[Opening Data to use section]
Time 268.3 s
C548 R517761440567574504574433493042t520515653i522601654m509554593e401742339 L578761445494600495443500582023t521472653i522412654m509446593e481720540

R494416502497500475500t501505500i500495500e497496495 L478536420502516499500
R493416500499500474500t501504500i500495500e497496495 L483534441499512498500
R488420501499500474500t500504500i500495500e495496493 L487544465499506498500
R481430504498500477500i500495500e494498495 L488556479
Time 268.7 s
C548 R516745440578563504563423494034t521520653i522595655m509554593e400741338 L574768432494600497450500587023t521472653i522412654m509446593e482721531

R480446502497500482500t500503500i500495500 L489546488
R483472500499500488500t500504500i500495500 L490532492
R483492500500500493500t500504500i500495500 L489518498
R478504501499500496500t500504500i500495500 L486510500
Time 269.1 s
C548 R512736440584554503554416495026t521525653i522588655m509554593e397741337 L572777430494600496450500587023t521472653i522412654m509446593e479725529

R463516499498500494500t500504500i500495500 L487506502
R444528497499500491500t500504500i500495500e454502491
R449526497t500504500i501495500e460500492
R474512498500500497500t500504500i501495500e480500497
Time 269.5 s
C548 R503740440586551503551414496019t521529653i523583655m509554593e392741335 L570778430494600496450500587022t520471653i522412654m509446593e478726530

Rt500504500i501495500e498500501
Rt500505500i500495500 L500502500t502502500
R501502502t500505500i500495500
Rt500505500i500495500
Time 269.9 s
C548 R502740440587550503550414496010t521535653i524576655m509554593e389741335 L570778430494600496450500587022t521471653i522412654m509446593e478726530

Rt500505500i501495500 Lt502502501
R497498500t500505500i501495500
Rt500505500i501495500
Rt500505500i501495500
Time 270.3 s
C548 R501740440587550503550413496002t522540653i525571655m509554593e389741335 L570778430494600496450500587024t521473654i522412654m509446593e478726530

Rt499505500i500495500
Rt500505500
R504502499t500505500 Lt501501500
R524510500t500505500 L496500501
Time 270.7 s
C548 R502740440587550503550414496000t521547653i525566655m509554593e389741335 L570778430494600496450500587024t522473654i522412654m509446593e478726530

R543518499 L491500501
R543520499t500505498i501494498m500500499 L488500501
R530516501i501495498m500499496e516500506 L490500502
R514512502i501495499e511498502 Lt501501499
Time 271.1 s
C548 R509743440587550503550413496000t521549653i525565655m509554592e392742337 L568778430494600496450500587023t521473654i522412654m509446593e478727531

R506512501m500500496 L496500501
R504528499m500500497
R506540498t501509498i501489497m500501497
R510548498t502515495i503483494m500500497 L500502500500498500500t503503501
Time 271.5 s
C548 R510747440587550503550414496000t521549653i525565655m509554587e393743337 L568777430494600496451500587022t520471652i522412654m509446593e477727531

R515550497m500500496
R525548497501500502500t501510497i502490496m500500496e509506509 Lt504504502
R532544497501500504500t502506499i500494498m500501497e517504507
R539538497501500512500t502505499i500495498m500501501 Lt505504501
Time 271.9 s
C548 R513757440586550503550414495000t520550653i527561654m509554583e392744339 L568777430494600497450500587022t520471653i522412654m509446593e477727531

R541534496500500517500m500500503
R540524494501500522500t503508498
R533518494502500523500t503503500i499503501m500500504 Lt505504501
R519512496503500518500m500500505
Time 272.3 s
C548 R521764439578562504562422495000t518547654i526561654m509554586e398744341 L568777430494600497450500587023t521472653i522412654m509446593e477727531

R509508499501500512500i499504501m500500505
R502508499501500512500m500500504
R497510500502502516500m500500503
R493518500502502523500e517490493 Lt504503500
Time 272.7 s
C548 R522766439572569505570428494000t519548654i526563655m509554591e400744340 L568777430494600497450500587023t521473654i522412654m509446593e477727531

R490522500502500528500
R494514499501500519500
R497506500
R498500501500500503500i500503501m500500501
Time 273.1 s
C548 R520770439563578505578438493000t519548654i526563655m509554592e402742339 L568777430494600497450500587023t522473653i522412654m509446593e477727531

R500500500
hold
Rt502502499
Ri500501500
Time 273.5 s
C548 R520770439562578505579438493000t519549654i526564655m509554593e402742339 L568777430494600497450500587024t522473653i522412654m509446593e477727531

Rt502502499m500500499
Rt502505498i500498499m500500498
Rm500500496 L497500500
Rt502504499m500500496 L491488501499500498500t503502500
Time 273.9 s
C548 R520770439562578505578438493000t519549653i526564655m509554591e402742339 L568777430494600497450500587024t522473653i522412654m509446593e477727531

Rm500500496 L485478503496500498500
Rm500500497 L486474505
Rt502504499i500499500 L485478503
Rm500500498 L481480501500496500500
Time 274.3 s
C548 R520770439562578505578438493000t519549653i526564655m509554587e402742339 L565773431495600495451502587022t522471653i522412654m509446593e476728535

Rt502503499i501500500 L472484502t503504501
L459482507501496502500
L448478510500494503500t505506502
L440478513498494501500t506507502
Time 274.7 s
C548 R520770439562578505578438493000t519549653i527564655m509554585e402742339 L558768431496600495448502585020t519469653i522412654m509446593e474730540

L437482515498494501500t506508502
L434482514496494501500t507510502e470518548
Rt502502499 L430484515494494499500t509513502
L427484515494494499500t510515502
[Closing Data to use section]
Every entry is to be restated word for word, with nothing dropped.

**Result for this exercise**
Time 268.3 s
C548 R517761440567574504574433493042t520515653i522601654m509554593e401742339 L578761445494600495443500582023t521472653i522412654m509446593e481720540

R494416502497500475500t501505500i500495500e497496495 L478536420502516499500
R493416500499500474500t501504500i500495500e497496495 L483534441499512498500
R488420501499500474500t500504500i500495500e495496493 L487544465499506498500
R481430504498500477500i500495500e494498495 L488556479
Time 268.7 s
C548 R516745440578563504563423494034t521520653i522595655m509554593e400741338 L574768432494600497450500587023t521472653i522412654m509446593e482721531

R480446502497500482500t500503500i500495500 L489546488
R483472500499500488500t500504500i500495500 L490532492
R483492500500500493500t500504500i500495500 L489518498
R478504501499500496500t500504500i500495500 L486510500
Time 269.1 s
C548 R512736440584554503554416495026t521525653i522588655m509554593e397741337 L572777430494600496450500587023t521472653i522412654m509446593e479725529

R463516499498500494500t500504500i500495500 L487506502
R444528497499500491500t500504500i500495500e454502491
R449526497t500504500i501495500e460500492
R474512498500500497500t500504500i501495500e480500497
Time 269.5 s
C548 R503740440586551503551414496019t521529653i523583655m509554593e392741335 L570778430494600496450500587022t520471653i522412654m509446593e478726530

Rt500504500i501495500e498500501
Rt500505500i500495500 L500502500t502502500
R501502502t500505500i500495500
Rt500505500i500495500
Time 269.9 s
C548 R502740440587550503550414496010t521535653i524576655m509554593e389741335 L570778430494600496450500587022t521471653i522412654m509446593e478726530

Rt500505500i501495500 Lt502502501
R497498500t500505500i501495500
Rt500505500i501495500
Rt500505500i501495500
Time 270.3 s
C548 R501740440587550503550413496002t522540653i525571655m509554593e389741335 L570778430494600496450500587024t521473654i522412654m509446593e478726530

Rt499505500i500495500
Rt500505500
R504502499t500505500 Lt501501500
R524510500t500505500 L496500501
Time 270.7 s
C548 R502740440587550503550414496000t521547653i525566655m509554593e389741335 L570778430494600496450500587024t522473654i522412654m509446593e478726530

R543518499 L491500501
R543520499t500505498i501494498m500500499 L488500501
R530516501i501495498m500499496e516500506 L490500502
R514512502i501495499e511498502 Lt501501499
Time 271.1 s
C548 R509743440587550503550413496000t521549653i525565655m509554592e392742337 L568778430494600496450500587023t521473654i522412654m509446593e478727531

R506512501m500500496 L496500501
R504528499m500500497
R506540498t501509498i501489497m500501497
R510548498t502515495i503483494m500500497 L500502500500498500500t503503501
Time 271.5 s
C548 R510747440587550503550414496000t521549653i525565655m509554587e393743337 L568777430494600496451500587022t520471652i522412654m509446593e477727531

R515550497m500500496
R525548497501500502500t501510497i502490496m500500496e509506509 Lt504504502
R532544497501500504500t502506499i500494498m500501497e517504507
R539538497501500512500t502505499i500495498m500501501 Lt505504501
Time 271.9 s
C548 R513757440586550503550414495000t520550653i527561654m509554583e392744339 L568777430494600497450500587022t520471653i522412654m509446593e477727531

R541534496500500517500m500500503
R540524494501500522500t503508498
R533518494502500523500t503503500i499503501m500500504 Lt505504501
R519512496503500518500m500500505
Time 272.3 s
C548 R521764439578562504562422495000t518547654i526561654m509554586e398744341 L568777430494600497450500587023t521472653i522412654m509446593e477727531

R509508499501500512500i499504501m500500505
R502508499501500512500m500500504
R497510500502502516500m500500503
R493518500502502523500e517490493 Lt504503500
Time 272.7 s
C548 R522766439572569505570428494000t519548654i526563655m509554591e400744340 L568777430494600497450500587023t521473654i522412654m509446593e477727531

R490522500502500528500
R494514499501500519500
R497506500
R498500501500500503500i500503501m500500501
Time 273.1 s
C548 R520770439563578505578438493000t519548654i526563655m509554592e402742339 L568777430494600497450500587023t522473653i522412654m509446593e477727531

R500500500
hold
Rt502502499
Ri500501500
Time 273.5 s
C548 R520770439562578505579438493000t519549654i526564655m509554593e402742339 L568777430494600497450500587024t522473653i522412654m509446593e477727531

Rt502502499m500500499
Rt502505498i500498499m500500498
Rm500500496 L497500500
Rt502504499m500500496 L491488501499500498500t503502500
Time 273.9 s
C548 R520770439562578505578438493000t519549653i526564655m509554591e402742339 L568777430494600497450500587024t522473653i522412654m509446593e477727531

Rm500500496 L485478503496500498500
Rm500500497 L486474505
Rt502504499i500499500 L485478503
Rm500500498 L481480501500496500500
Time 274.3 s
C548 R520770439562578505578438493000t519549653i526564655m509554587e402742339 L565773431495600495451502587022t522471653i522412654m509446593e476728535

Rt502503499i501500500 L472484502t503504501
L459482507501496502500
L448478510500494503500t505506502
L440478513498494501500t506507502
Time 274.7 s
C548 R520770439562578505578438493000t519549653i527564655m509554585e402742339 L558768431496600495448502585020t519469653i522412654m509446593e474730540

L437482515498494501500t506508502
L434482514496494501500t507510502e470518548
Rt502502499 L430484515494494499500t509513502
L427484515494494499500t510515502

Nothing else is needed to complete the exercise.